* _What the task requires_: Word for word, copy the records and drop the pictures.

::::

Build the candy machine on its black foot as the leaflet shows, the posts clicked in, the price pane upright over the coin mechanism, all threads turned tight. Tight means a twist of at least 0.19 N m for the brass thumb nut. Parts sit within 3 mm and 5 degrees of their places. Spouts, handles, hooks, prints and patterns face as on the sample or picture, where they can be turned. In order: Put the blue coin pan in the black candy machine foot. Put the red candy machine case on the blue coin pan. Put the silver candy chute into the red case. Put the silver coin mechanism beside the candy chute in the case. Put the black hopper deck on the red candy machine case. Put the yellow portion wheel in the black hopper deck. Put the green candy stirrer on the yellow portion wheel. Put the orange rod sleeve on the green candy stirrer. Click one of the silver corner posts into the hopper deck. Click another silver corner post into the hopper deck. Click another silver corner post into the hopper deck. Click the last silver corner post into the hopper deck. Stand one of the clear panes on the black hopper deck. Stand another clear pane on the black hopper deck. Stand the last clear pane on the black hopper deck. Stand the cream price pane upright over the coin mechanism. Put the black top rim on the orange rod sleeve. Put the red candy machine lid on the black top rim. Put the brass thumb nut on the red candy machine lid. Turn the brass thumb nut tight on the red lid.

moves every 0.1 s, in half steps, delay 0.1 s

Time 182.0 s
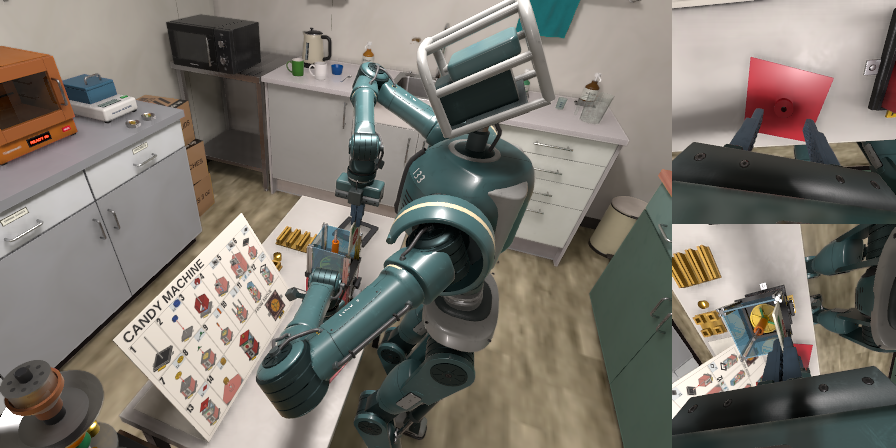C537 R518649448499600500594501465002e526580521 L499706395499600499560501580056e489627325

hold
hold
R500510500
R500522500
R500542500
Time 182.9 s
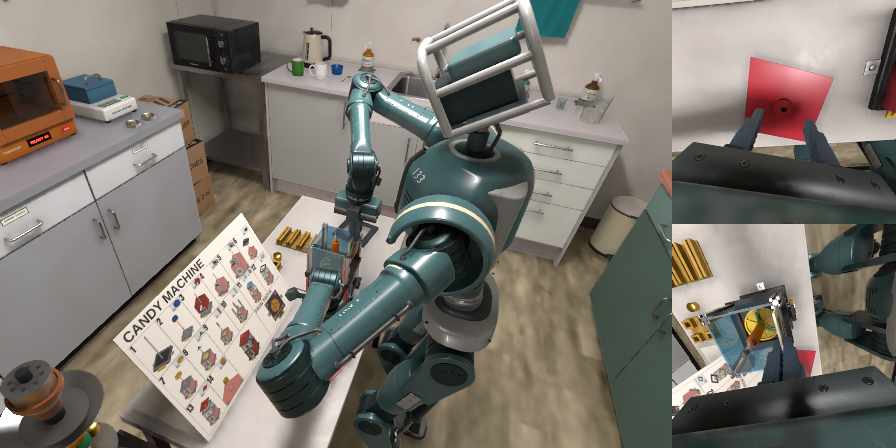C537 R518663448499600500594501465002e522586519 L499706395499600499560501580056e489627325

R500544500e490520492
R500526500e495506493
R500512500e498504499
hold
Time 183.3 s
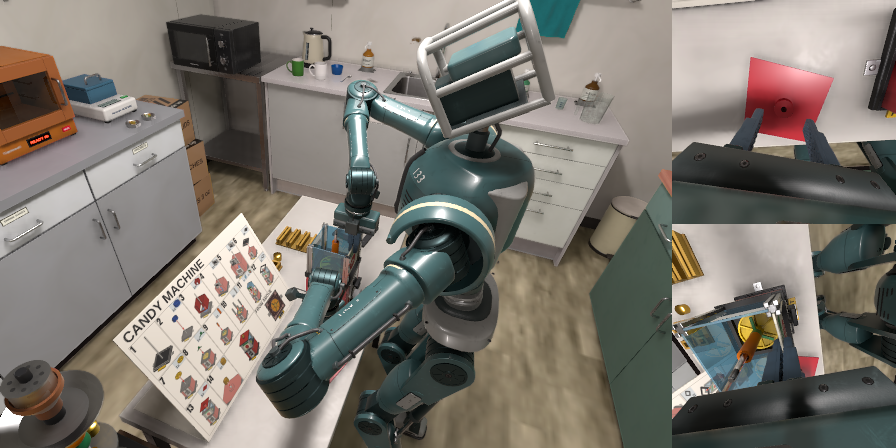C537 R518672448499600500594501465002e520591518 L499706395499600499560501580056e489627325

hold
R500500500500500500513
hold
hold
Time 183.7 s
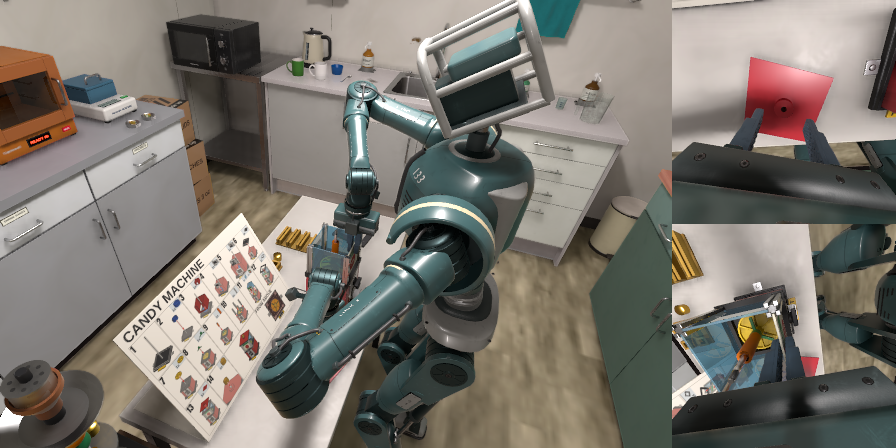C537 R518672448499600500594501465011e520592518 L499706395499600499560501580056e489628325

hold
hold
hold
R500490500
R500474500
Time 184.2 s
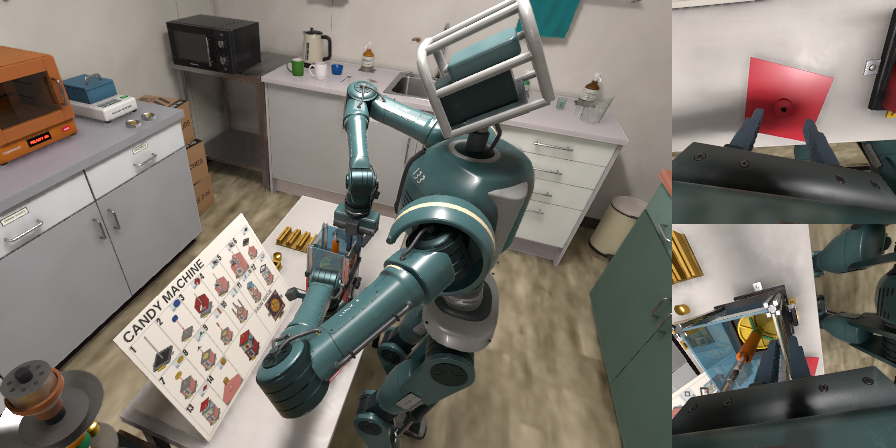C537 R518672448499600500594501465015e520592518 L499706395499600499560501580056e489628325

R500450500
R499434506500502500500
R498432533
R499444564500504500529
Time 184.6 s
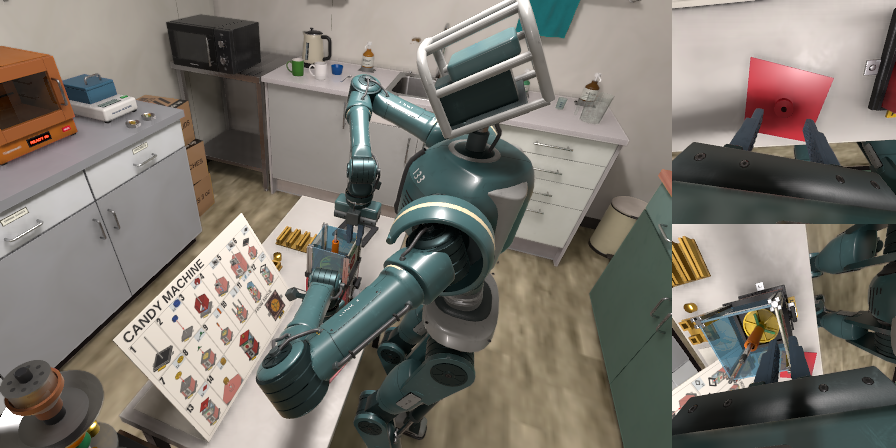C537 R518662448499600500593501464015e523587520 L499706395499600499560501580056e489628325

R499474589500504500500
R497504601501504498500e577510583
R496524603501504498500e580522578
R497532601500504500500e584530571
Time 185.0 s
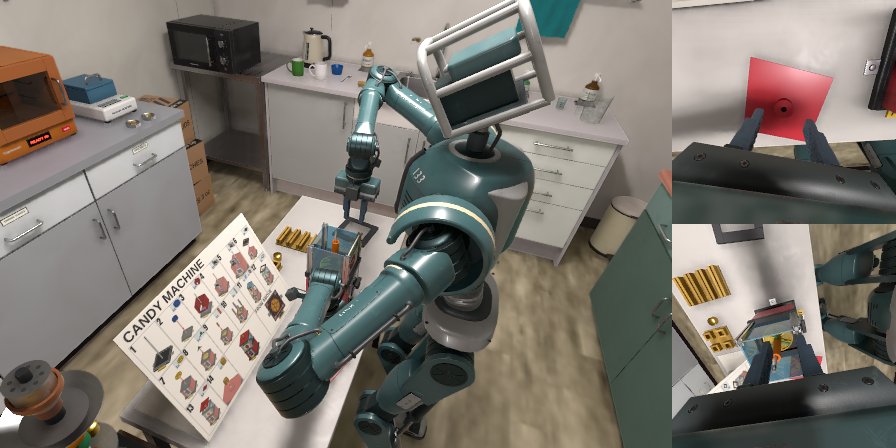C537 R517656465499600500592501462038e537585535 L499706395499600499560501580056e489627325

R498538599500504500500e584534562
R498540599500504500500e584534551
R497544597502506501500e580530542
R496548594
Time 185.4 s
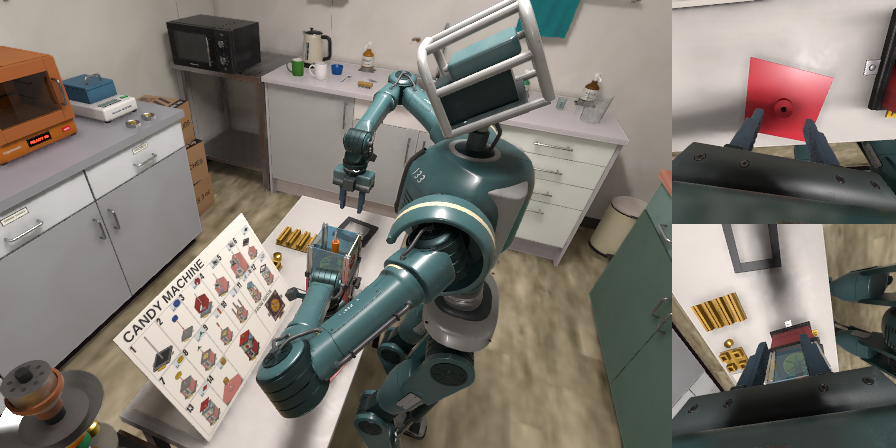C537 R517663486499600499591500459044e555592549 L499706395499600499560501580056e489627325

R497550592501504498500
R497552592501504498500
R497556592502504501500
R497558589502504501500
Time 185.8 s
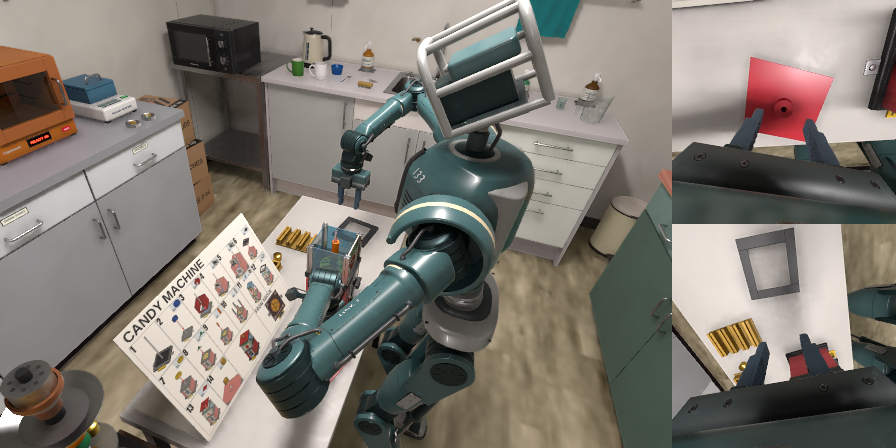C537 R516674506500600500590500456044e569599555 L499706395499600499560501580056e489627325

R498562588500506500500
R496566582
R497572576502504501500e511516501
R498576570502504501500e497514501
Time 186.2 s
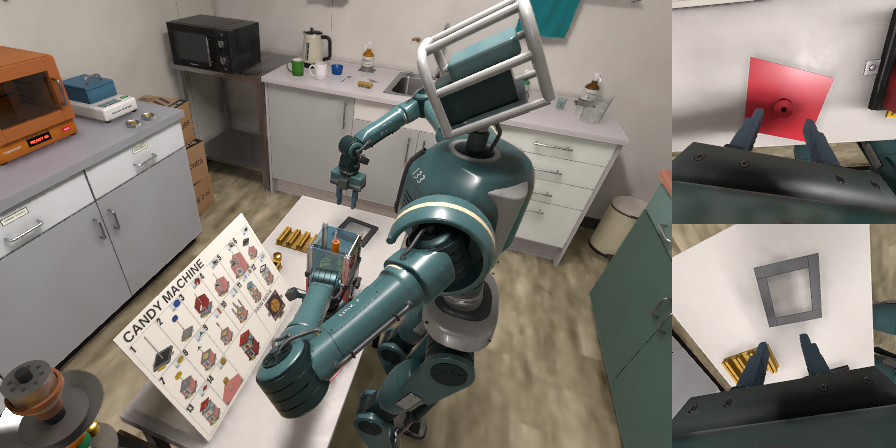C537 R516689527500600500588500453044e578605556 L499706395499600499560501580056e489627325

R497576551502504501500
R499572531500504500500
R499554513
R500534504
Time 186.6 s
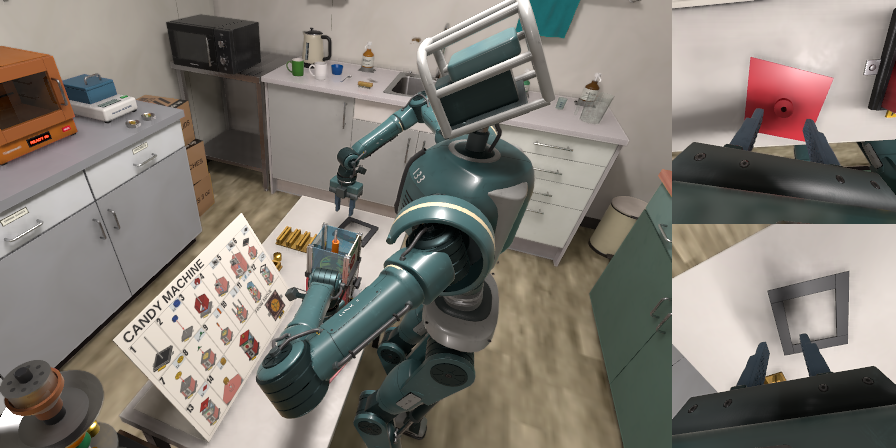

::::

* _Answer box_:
Build the candy machine on its black foot as the leaflet shows, the posts clicked in, the price pane upright over the coin mechanism, all threads turned tight. Tight means a twist of at least 0.19 N m for the brass thumb nut. Parts sit within 3 mm and 5 degrees of their places. Spouts, handles, hooks, prints and patterns face as on the sample or picture, where they can be turned. In order: Put the blue coin pan in the black candy machine foot. Put the red candy machine case on the blue coin pan. Put the silver candy chute into the red case. Put the silver coin mechanism beside the candy chute in the case. Put the black hopper deck on the red candy machine case. Put the yellow portion wheel in the black hopper deck. Put the green candy stirrer on the yellow portion wheel. Put the orange rod sleeve on the green candy stirrer. Click one of the silver corner posts into the hopper deck. Click another silver corner post into the hopper deck. Click another silver corner post into the hopper deck. Click the last silver corner post into the hopper deck. Stand one of the clear panes on the black hopper deck. Stand another clear pane on the black hopper deck. Stand the last clear pane on the black hopper deck. Stand the cream price pane upright over the coin mechanism. Put the black top rim on the orange rod sleeve. Put the red candy machine lid on the black top rim. Put the brass thumb nut on the red candy machine lid. Turn the brass thumb nut tight on the red lid.

moves every 0.1 s, in half steps, delay 0.1 s

Time 182.0 s
C537 R518649448499600500594501465002e526580521 L499706395499600499560501580056e489627325

hold
hold
R500510500
R500522500
R500542500
Time 182.9 s
C537 R518663448499600500594501465002e522586519 L499706395499600499560501580056e489627325

R500544500e490520492
R500526500e495506493
R500512500e498504499
hold
Time 183.3 s
C537 R518672448499600500594501465002e520591518 L499706395499600499560501580056e489627325

hold
R500500500500500500513
hold
hold
Time 183.7 s
C537 R518672448499600500594501465011e520592518 L499706395499600499560501580056e489628325

hold
hold
hold
R500490500
R500474500
Time 184.2 s
C537 R518672448499600500594501465015e520592518 L499706395499600499560501580056e489628325

R500450500
R499434506500502500500
R498432533
R499444564500504500529
Time 184.6 s
C537 R518662448499600500593501464015e523587520 L499706395499600499560501580056e489628325

R499474589500504500500
R497504601501504498500e577510583
R496524603501504498500e580522578
R497532601500504500500e584530571
Time 185.0 s
C537 R517656465499600500592501462038e537585535 L499706395499600499560501580056e489627325

R498538599500504500500e584534562
R498540599500504500500e584534551
R497544597502506501500e580530542
R496548594
Time 185.4 s
C537 R517663486499600499591500459044e555592549 L499706395499600499560501580056e489627325

R497550592501504498500
R497552592501504498500
R497556592502504501500
R497558589502504501500
Time 185.8 s
C537 R516674506500600500590500456044e569599555 L499706395499600499560501580056e489627325

R498562588500506500500
R496566582
R497572576502504501500e511516501
R498576570502504501500e497514501
Time 186.2 s
C537 R516689527500600500588500453044e578605556 L499706395499600499560501580056e489627325

R497576551502504501500
R499572531500504500500
R499554513
R500534504
Time 186.6 s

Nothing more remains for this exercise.